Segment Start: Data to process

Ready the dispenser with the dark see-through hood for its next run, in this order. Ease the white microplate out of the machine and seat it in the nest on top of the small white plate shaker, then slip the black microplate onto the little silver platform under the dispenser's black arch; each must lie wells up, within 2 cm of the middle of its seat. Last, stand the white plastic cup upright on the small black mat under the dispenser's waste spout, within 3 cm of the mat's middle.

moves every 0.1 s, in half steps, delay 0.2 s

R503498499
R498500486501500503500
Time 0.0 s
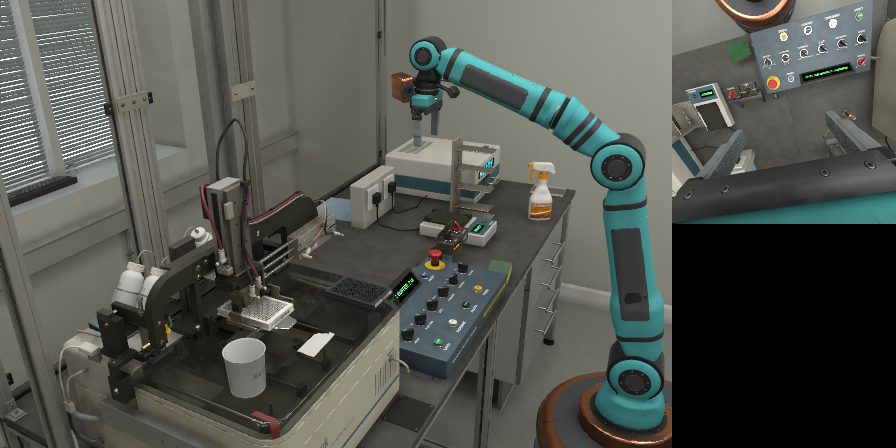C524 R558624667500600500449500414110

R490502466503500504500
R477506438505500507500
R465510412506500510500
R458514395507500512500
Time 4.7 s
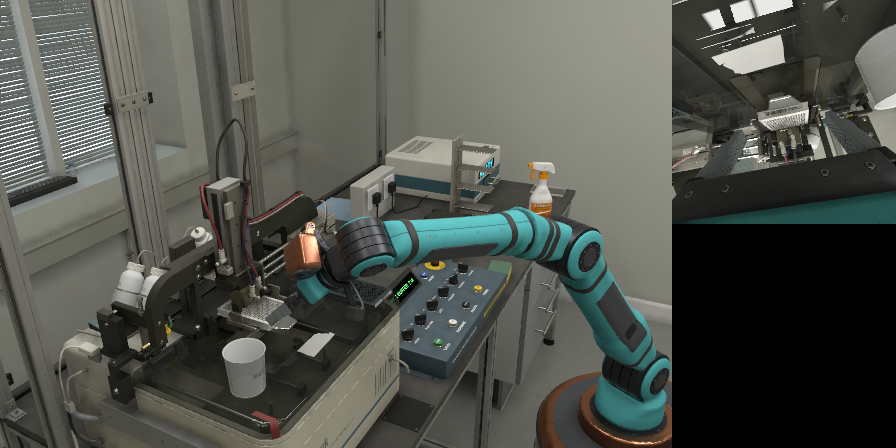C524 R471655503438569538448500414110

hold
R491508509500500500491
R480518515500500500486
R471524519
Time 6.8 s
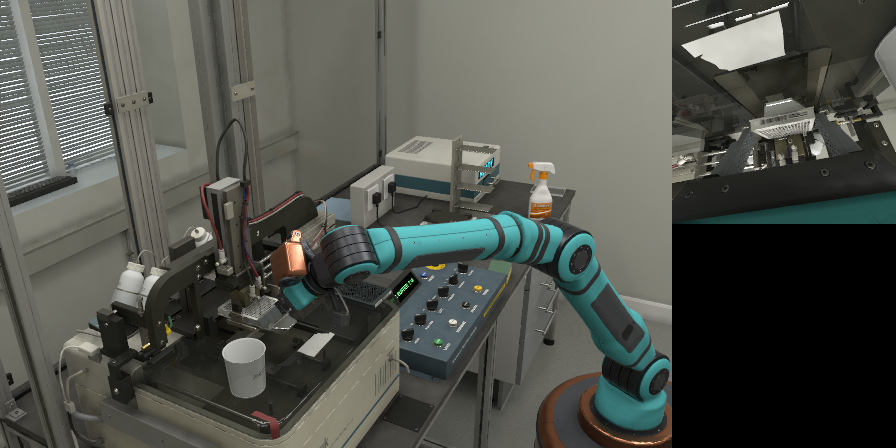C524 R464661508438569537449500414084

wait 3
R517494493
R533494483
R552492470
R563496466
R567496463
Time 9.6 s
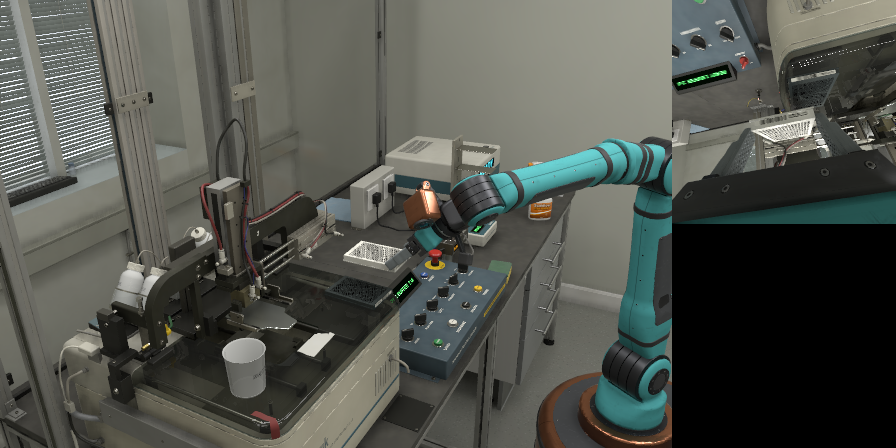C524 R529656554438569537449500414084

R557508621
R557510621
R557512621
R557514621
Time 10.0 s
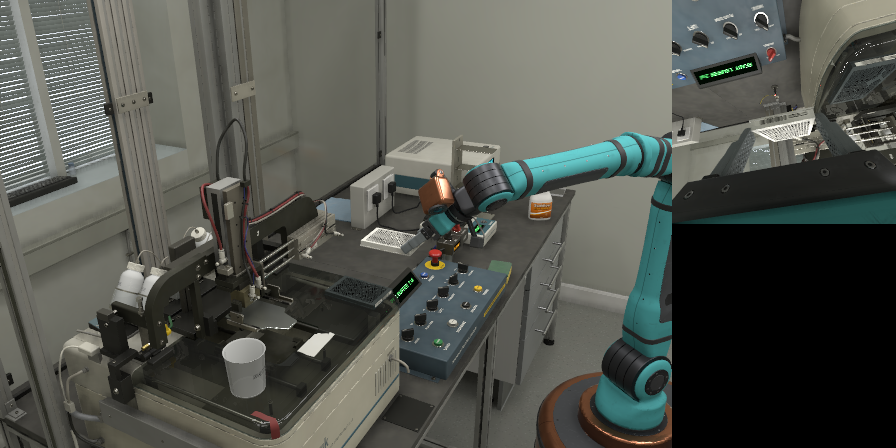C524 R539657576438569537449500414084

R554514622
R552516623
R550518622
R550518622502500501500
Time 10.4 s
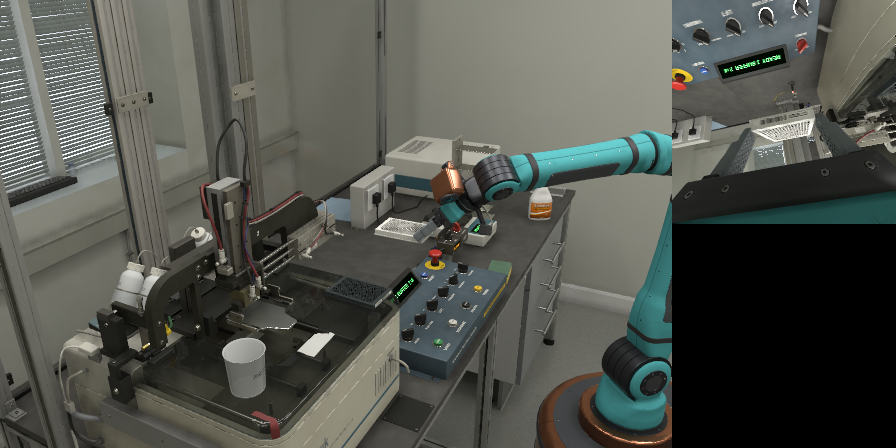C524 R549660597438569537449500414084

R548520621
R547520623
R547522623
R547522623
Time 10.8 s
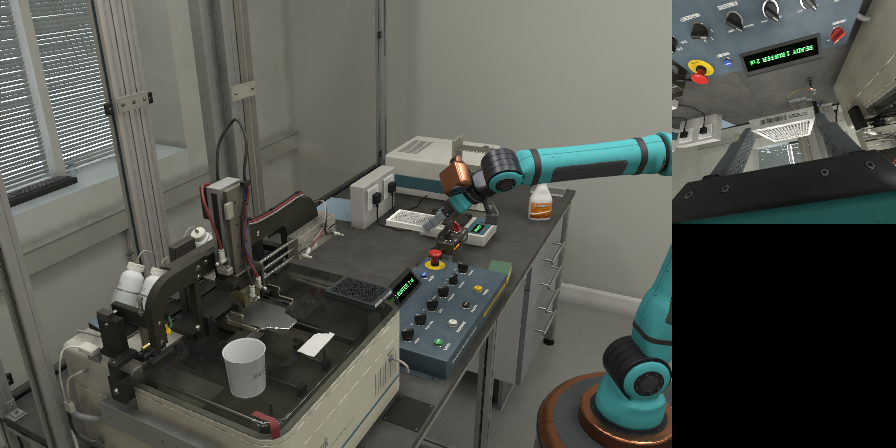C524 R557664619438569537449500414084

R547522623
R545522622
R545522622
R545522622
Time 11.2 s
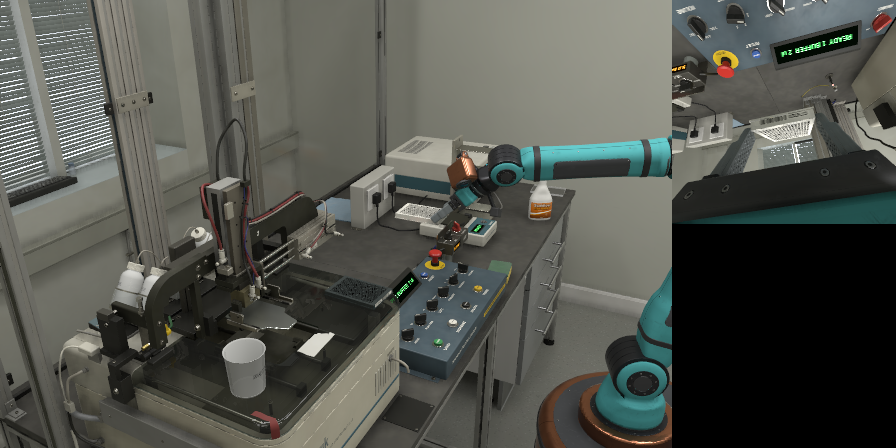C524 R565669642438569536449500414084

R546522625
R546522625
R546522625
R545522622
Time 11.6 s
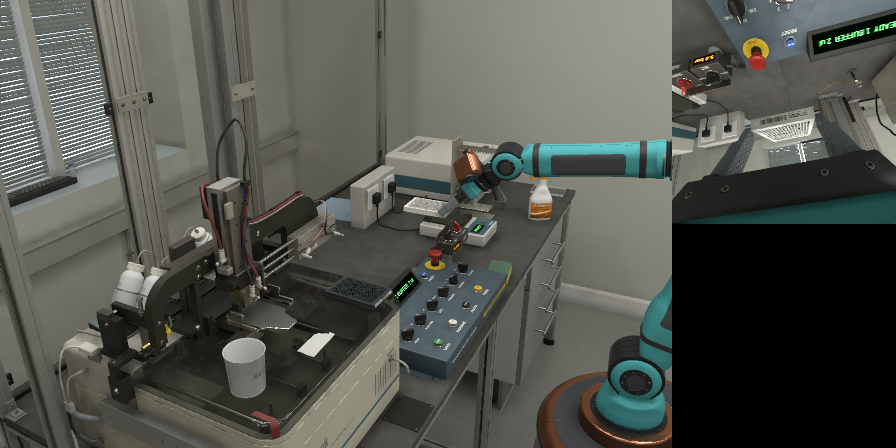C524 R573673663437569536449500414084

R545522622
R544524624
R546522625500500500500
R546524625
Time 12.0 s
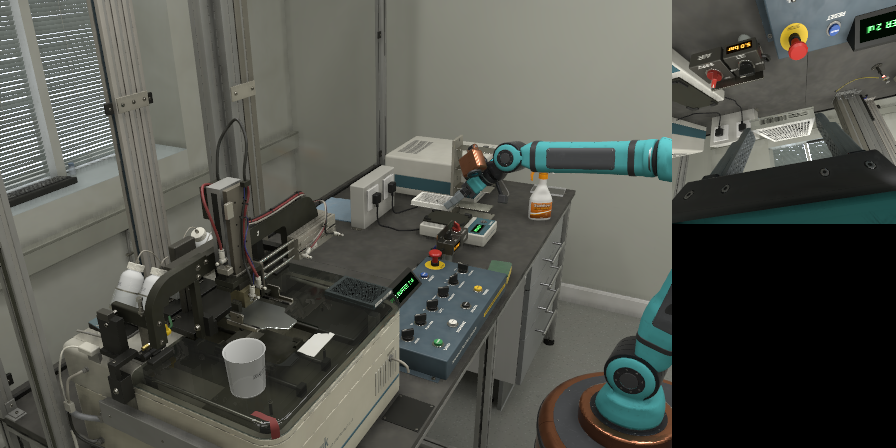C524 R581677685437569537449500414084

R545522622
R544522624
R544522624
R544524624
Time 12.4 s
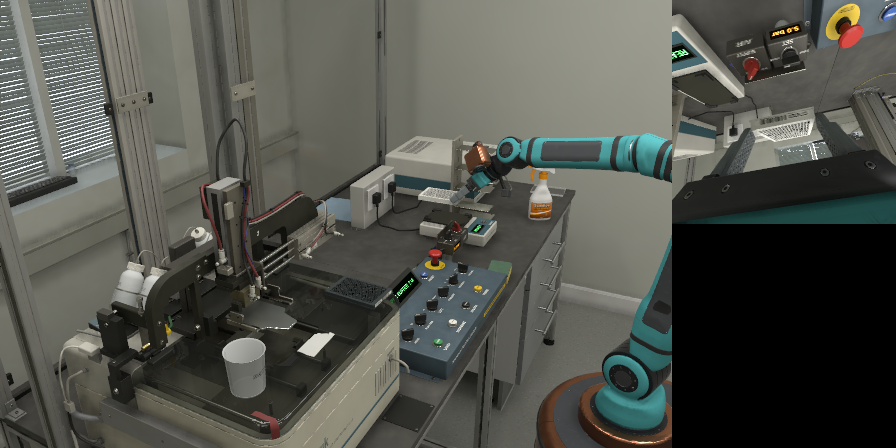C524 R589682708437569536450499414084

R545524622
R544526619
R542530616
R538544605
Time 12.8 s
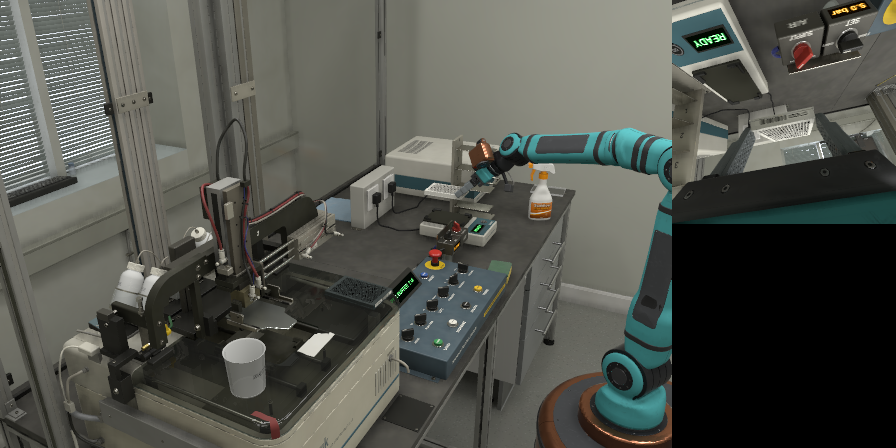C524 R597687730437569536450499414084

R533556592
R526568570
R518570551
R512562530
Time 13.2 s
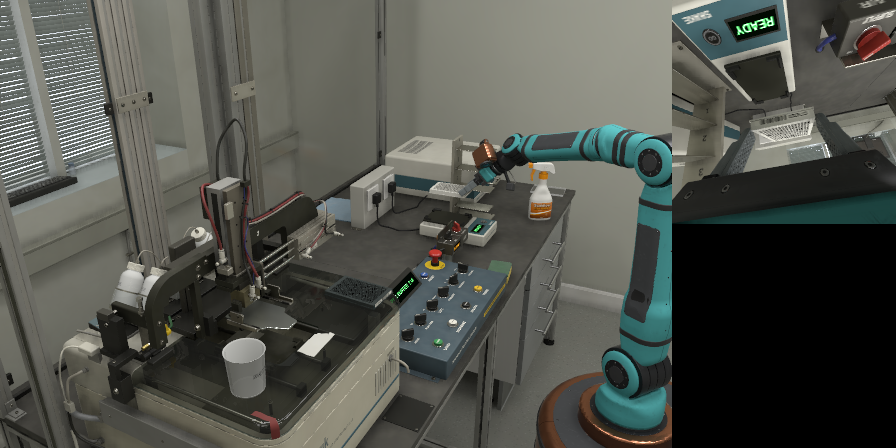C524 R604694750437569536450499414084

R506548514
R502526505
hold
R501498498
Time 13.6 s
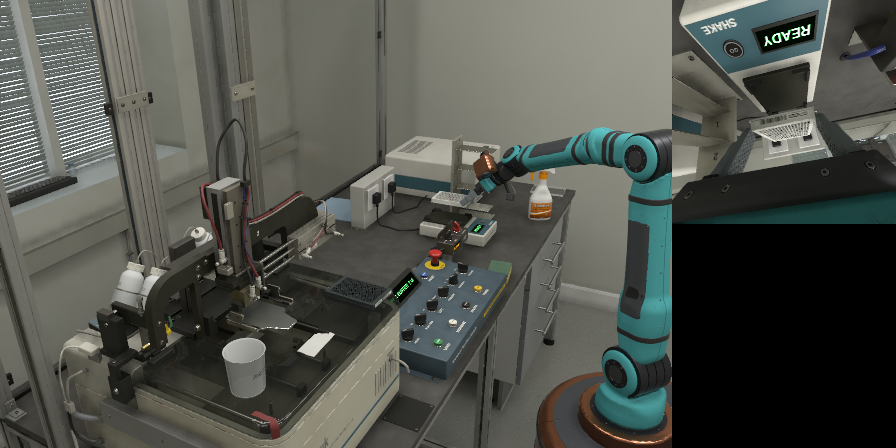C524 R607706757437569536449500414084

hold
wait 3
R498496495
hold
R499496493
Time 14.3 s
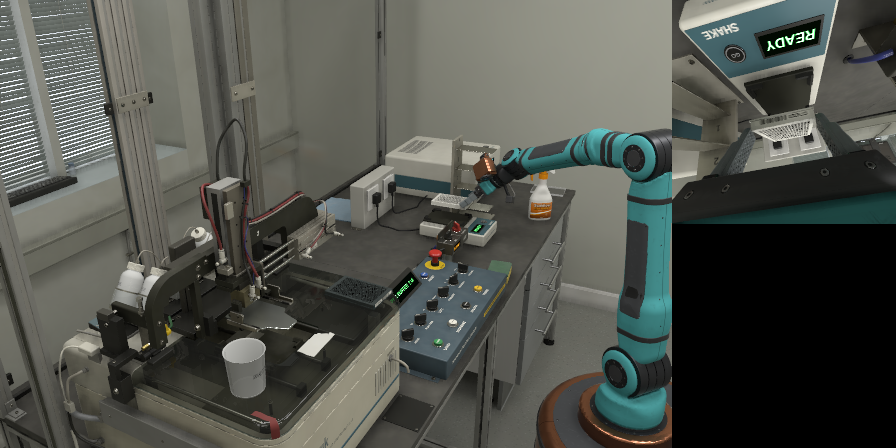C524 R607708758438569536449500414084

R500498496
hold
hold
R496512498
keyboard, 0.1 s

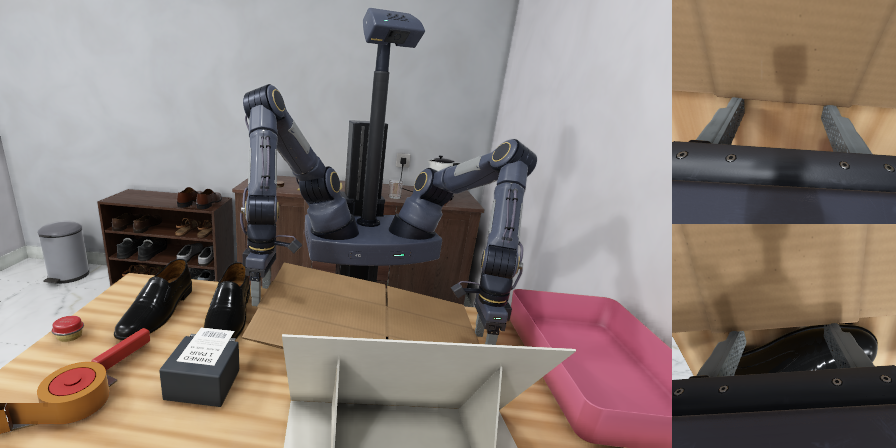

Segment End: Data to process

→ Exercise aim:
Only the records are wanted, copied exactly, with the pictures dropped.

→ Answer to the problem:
Ready the dispenser with the dark see-through hood for its next run, in this order. Ease the white microplate out of the machine and seat it in the nest on top of the small white plate shaker, then slip the black microplate onto the little silver platform under the dispenser's black arch; each must lie wells up, within 2 cm of the middle of its seat. Last, stand the white plastic cup upright on the small black mat under the dispenser's waste spout, within 3 cm of the mat's middle.

moves every 0.1 s, in half steps, delay 0.2 s

R503498499
R498500486501500503500
Time 0.0 s
C524 R558624667500600500449500414110

R490502466503500504500
R477506438505500507500
R465510412506500510500
R458514395507500512500
Time 4.7 s
C524 R471655503438569538448500414110

hold
R491508509500500500491
R480518515500500500486
R471524519
Time 6.8 s
C524 R464661508438569537449500414084

wait 3
R517494493
R533494483
R552492470
R563496466
R567496463
Time 9.6 s
C524 R529656554438569537449500414084

R557508621
R557510621
R557512621
R557514621
Time 10.0 s
C524 R539657576438569537449500414084

R554514622
R552516623
R550518622
R550518622502500501500
Time 10.4 s
C524 R549660597438569537449500414084

R548520621
R547520623
R547522623
R547522623
Time 10.8 s
C524 R557664619438569537449500414084

R547522623
R545522622
R545522622
R545522622
Time 11.2 s
C524 R565669642438569536449500414084

R546522625
R546522625
R546522625
R545522622
Time 11.6 s
C524 R573673663437569536449500414084

R545522622
R544524624
R546522625500500500500
R546524625
Time 12.0 s
C524 R581677685437569537449500414084

R545522622
R544522624
R544522624
R544524624
Time 12.4 s
C524 R589682708437569536450499414084

R545524622
R544526619
R542530616
R538544605
Time 12.8 s
C524 R597687730437569536450499414084

R533556592
R526568570
R518570551
R512562530
Time 13.2 s
C524 R604694750437569536450499414084

R506548514
R502526505
hold
R501498498
Time 13.6 s
C524 R607706757437569536449500414084

hold
wait 3
R498496495
hold
R499496493
Time 14.3 s
C524 R607708758438569536449500414084

R500498496
hold
hold
R496512498
keyboard, 0.1 s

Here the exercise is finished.